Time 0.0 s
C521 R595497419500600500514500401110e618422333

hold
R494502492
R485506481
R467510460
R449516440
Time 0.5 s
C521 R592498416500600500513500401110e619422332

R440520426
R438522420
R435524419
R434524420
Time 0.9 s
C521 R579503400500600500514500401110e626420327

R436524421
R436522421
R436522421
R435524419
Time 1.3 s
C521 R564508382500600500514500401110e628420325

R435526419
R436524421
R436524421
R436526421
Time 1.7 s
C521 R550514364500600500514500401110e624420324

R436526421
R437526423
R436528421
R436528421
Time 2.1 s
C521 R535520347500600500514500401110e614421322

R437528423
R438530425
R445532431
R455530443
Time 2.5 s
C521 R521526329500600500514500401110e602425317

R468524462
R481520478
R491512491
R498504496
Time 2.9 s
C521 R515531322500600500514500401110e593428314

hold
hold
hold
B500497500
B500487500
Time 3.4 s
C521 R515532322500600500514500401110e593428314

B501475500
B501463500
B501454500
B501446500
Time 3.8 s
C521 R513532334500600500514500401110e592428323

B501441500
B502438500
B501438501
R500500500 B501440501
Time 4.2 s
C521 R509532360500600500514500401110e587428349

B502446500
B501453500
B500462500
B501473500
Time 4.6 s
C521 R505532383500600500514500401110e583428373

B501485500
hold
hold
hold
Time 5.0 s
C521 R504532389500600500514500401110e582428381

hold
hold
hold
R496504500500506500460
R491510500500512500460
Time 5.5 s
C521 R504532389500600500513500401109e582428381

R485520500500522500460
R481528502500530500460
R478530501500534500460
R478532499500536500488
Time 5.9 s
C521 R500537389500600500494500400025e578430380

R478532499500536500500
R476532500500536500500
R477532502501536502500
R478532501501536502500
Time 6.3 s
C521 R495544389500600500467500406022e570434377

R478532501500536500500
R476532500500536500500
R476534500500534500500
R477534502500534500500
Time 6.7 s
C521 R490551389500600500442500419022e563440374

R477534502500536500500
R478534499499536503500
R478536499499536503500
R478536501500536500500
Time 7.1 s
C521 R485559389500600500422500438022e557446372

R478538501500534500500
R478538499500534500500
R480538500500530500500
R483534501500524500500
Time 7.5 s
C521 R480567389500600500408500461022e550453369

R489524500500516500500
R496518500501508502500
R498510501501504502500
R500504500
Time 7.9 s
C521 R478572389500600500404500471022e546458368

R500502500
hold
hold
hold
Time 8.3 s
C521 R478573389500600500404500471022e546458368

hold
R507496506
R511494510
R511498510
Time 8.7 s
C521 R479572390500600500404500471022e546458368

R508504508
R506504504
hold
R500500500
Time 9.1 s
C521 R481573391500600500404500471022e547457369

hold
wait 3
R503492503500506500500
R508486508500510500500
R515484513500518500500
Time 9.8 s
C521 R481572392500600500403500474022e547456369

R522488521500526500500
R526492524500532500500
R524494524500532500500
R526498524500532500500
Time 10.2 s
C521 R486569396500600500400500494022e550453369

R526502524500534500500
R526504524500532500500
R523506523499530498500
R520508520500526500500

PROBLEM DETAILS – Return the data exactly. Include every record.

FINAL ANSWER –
Time 0.0 s
C521 R595497419500600500514500401110e618422333

hold
R494502492
R485506481
R467510460
R449516440
Time 0.5 s
C521 R592498416500600500513500401110e619422332

R440520426
R438522420
R435524419
R434524420
Time 0.9 s
C521 R579503400500600500514500401110e626420327

R436524421
R436522421
R436522421
R435524419
Time 1.3 s
C521 R564508382500600500514500401110e628420325

R435526419
R436524421
R436524421
R436526421
Time 1.7 s
C521 R550514364500600500514500401110e624420324

R436526421
R437526423
R436528421
R436528421
Time 2.1 s
C521 R535520347500600500514500401110e614421322

R437528423
R438530425
R445532431
R455530443
Time 2.5 s
C521 R521526329500600500514500401110e602425317

R468524462
R481520478
R491512491
R498504496
Time 2.9 s
C521 R515531322500600500514500401110e593428314

hold
hold
hold
B500497500
B500487500
Time 3.4 s
C521 R515532322500600500514500401110e593428314

B501475500
B501463500
B501454500
B501446500
Time 3.8 s
C521 R513532334500600500514500401110e592428323

B501441500
B502438500
B501438501
R500500500 B501440501
Time 4.2 s
C521 R509532360500600500514500401110e587428349

B502446500
B501453500
B500462500
B501473500
Time 4.6 s
C521 R505532383500600500514500401110e583428373

B501485500
hold
hold
hold
Time 5.0 s
C521 R504532389500600500514500401110e582428381

hold
hold
hold
R496504500500506500460
R491510500500512500460
Time 5.5 s
C521 R504532389500600500513500401109e582428381

R485520500500522500460
R481528502500530500460
R478530501500534500460
R478532499500536500488
Time 5.9 s
C521 R500537389500600500494500400025e578430380

R478532499500536500500
R476532500500536500500
R477532502501536502500
R478532501501536502500
Time 6.3 s
C521 R495544389500600500467500406022e570434377

R478532501500536500500
R476532500500536500500
R476534500500534500500
R477534502500534500500
Time 6.7 s
C521 R490551389500600500442500419022e563440374

R477534502500536500500
R478534499499536503500
R478536499499536503500
R478536501500536500500
Time 7.1 s
C521 R485559389500600500422500438022e557446372

R478538501500534500500
R478538499500534500500
R480538500500530500500
R483534501500524500500
Time 7.5 s
C521 R480567389500600500408500461022e550453369

R489524500500516500500
R496518500501508502500
R498510501501504502500
R500504500
Time 7.9 s
C521 R478572389500600500404500471022e546458368

R500502500
hold
hold
hold
Time 8.3 s
C521 R478573389500600500404500471022e546458368

hold
R507496506
R511494510
R511498510
Time 8.7 s
C521 R479572390500600500404500471022e546458368

R508504508
R506504504
hold
R500500500
Time 9.1 s
C521 R481573391500600500404500471022e547457369

hold
wait 3
R503492503500506500500
R508486508500510500500
R515484513500518500500
Time 9.8 s
C521 R481572392500600500403500474022e547456369

R522488521500526500500
R526492524500532500500
R524494524500532500500
R526498524500532500500
Time 10.2 s
C521 R486569396500600500400500494022e550453369

R526502524500534500500
R526504524500532500500
R523506523499530498500
R520508520500526500500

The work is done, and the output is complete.